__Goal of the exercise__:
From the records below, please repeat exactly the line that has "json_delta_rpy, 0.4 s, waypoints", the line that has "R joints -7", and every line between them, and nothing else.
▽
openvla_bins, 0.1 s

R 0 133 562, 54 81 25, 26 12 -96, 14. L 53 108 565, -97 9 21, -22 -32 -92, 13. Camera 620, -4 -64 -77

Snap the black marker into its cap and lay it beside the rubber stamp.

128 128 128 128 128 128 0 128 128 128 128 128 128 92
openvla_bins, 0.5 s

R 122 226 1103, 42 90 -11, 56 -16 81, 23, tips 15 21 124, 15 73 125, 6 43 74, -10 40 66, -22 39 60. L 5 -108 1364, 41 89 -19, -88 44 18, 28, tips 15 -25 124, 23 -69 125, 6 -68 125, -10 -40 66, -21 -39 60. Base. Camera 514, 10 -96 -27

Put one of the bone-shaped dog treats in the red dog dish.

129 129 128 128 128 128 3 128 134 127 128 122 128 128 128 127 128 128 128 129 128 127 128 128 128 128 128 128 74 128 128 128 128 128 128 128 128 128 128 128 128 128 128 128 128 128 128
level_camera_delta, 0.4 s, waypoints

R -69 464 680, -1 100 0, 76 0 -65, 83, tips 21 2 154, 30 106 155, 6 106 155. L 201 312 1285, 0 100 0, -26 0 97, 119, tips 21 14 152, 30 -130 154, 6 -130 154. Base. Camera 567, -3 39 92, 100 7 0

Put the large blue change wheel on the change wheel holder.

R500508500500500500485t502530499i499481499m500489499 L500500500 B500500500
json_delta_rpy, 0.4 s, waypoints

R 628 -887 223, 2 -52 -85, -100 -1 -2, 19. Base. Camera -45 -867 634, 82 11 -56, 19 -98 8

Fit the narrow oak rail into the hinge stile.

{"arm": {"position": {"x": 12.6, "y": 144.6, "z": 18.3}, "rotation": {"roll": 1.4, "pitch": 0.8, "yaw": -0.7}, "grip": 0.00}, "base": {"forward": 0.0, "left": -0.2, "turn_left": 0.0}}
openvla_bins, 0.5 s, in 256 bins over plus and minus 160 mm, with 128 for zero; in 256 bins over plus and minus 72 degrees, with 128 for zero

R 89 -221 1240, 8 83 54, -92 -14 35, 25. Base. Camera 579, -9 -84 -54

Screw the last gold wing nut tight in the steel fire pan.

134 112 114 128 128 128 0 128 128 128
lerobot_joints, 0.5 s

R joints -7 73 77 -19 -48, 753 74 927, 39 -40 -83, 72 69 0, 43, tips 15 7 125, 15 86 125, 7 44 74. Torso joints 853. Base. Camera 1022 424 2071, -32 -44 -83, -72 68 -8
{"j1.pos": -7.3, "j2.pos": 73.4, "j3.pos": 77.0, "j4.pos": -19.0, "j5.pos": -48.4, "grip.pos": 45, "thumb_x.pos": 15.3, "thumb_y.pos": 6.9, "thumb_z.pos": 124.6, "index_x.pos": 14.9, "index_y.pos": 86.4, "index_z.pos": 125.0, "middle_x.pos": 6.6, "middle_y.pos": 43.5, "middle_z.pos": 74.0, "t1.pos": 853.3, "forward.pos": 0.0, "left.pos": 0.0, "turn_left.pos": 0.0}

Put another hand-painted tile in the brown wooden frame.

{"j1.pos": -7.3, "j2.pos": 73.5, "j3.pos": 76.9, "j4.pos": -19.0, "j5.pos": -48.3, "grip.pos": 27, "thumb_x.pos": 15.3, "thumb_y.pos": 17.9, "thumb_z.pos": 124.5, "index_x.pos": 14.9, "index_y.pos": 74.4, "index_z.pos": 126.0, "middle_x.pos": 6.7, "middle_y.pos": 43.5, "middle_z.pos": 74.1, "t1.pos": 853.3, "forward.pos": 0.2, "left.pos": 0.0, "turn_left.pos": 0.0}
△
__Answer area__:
json_delta_rpy, 0.4 s, waypoints

R 628 -887 223, 2 -52 -85, -100 -1 -2, 19. Base. Camera -45 -867 634, 82 11 -56, 19 -98 8

Fit the narrow oak rail into the hinge stile.

{"arm": {"position": {"x": 12.6, "y": 144.6, "z": 18.3}, "rotation": {"roll": 1.4, "pitch": 0.8, "yaw": -0.7}, "grip": 0.00}, "base": {"forward": 0.0, "left": -0.2, "turn_left": 0.0}}
openvla_bins, 0.5 s, in 256 bins over plus and minus 160 mm, with 128 for zero; in 256 bins over plus and minus 72 degrees, with 128 for zero

R 89 -221 1240, 8 83 54, -92 -14 35, 25. Base. Camera 579, -9 -84 -54

Screw the last gold wing nut tight in the steel fire pan.

134 112 114 128 128 128 0 128 128 128
lerobot_joints, 0.5 s

R joints -7 73 77 -19 -48, 753 74 927, 39 -40 -83, 72 69 0, 43, tips 15 7 125, 15 86 125, 7 44 74. Torso joints 853. Base. Camera 1022 424 2071, -32 -44 -83, -72 68 -8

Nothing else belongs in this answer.